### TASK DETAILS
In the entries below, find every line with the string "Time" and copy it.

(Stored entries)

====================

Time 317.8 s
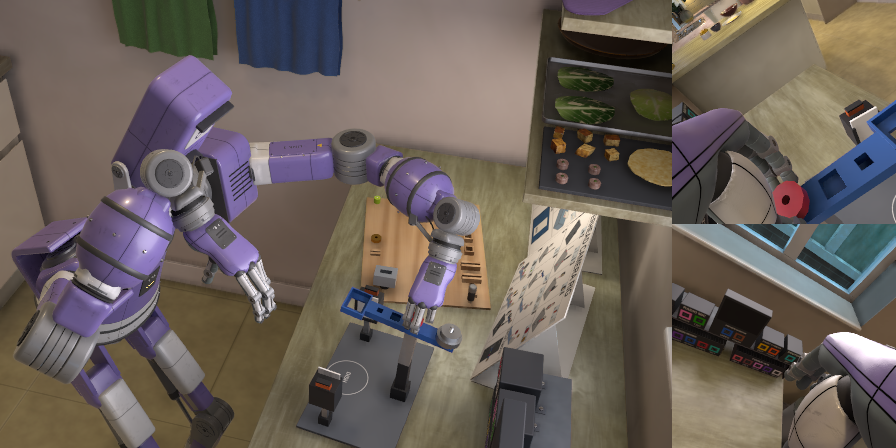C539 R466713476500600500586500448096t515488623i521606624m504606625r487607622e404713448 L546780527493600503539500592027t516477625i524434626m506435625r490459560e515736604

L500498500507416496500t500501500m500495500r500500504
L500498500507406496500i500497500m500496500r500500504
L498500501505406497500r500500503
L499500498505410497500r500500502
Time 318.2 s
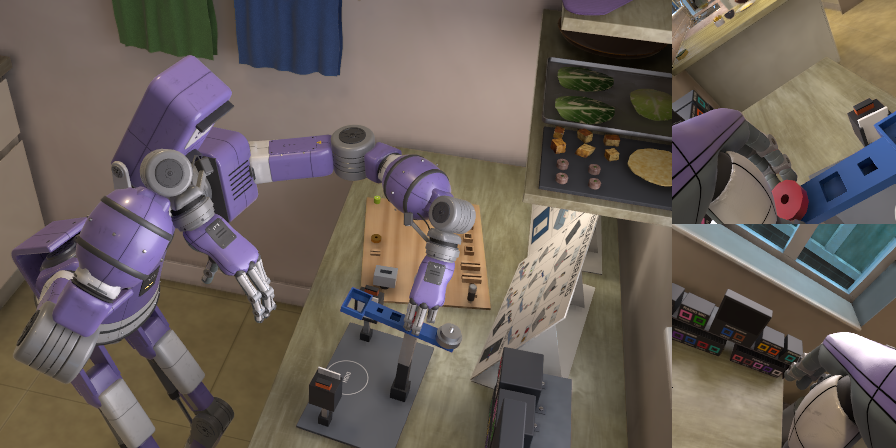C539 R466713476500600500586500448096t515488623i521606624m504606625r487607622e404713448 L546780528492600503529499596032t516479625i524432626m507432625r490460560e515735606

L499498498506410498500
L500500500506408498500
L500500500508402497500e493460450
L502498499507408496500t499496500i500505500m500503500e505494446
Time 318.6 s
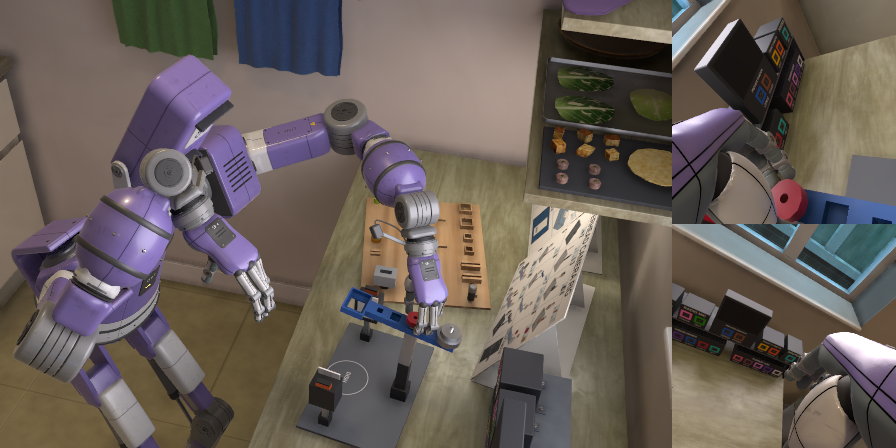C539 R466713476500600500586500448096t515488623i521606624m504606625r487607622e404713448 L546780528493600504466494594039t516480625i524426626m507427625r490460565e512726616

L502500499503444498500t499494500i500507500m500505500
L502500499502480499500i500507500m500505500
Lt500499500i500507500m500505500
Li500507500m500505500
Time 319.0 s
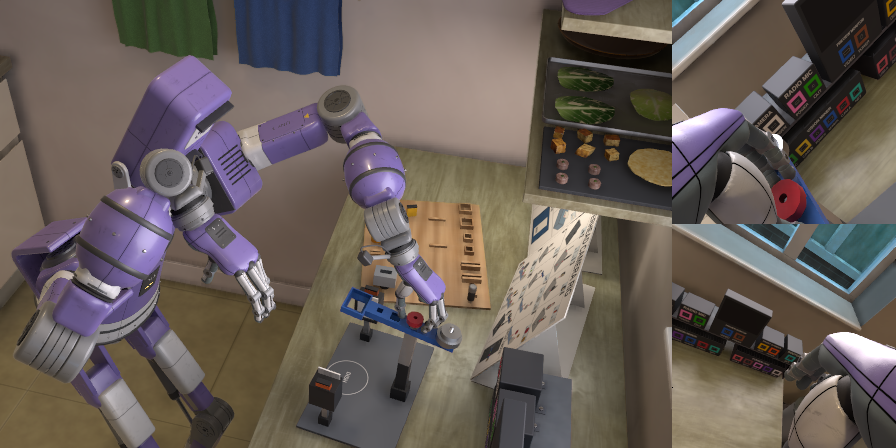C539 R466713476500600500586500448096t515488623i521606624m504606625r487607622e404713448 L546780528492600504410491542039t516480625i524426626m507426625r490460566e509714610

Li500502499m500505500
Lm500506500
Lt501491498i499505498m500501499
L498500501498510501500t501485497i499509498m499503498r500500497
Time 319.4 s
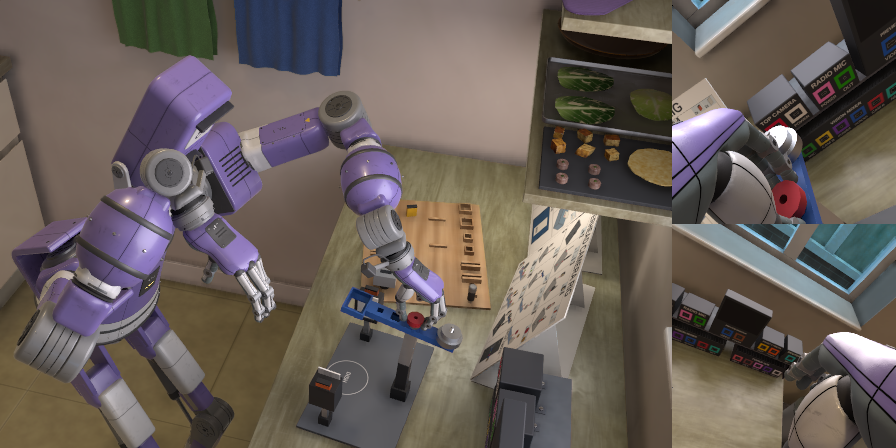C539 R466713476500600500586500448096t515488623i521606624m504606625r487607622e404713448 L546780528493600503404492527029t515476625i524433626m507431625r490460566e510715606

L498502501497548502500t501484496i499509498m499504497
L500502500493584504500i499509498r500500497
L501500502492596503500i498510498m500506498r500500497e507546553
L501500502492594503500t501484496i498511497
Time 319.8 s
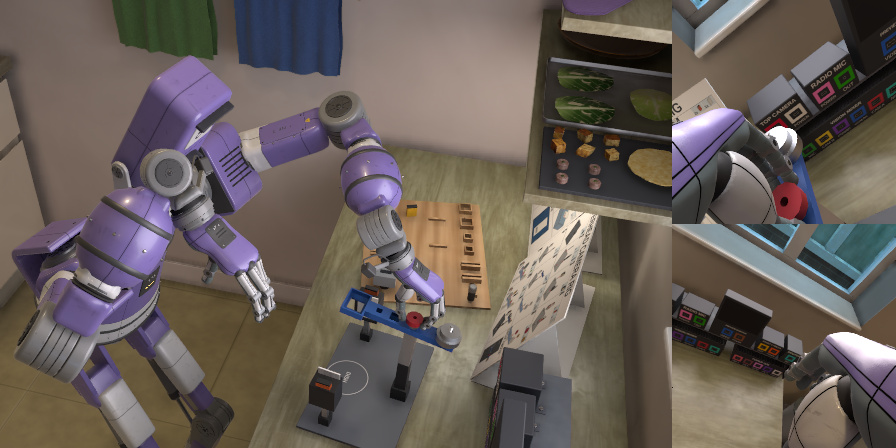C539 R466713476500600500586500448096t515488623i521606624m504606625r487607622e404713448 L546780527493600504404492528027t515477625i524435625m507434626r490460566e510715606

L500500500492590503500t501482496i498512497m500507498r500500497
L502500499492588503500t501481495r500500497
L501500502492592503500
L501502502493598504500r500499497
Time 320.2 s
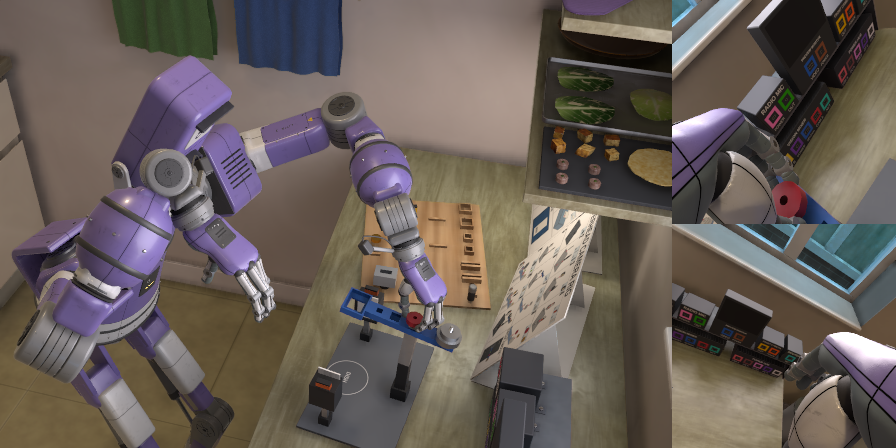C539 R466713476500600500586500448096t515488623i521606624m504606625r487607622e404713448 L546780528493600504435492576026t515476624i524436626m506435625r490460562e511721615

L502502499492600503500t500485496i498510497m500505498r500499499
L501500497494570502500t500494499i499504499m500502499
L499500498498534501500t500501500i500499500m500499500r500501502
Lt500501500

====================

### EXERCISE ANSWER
Time 317.8 s
Time 318.2 s
Time 318.6 s
Time 319.0 s
Time 319.4 s
Time 319.8 s
Time 320.2 s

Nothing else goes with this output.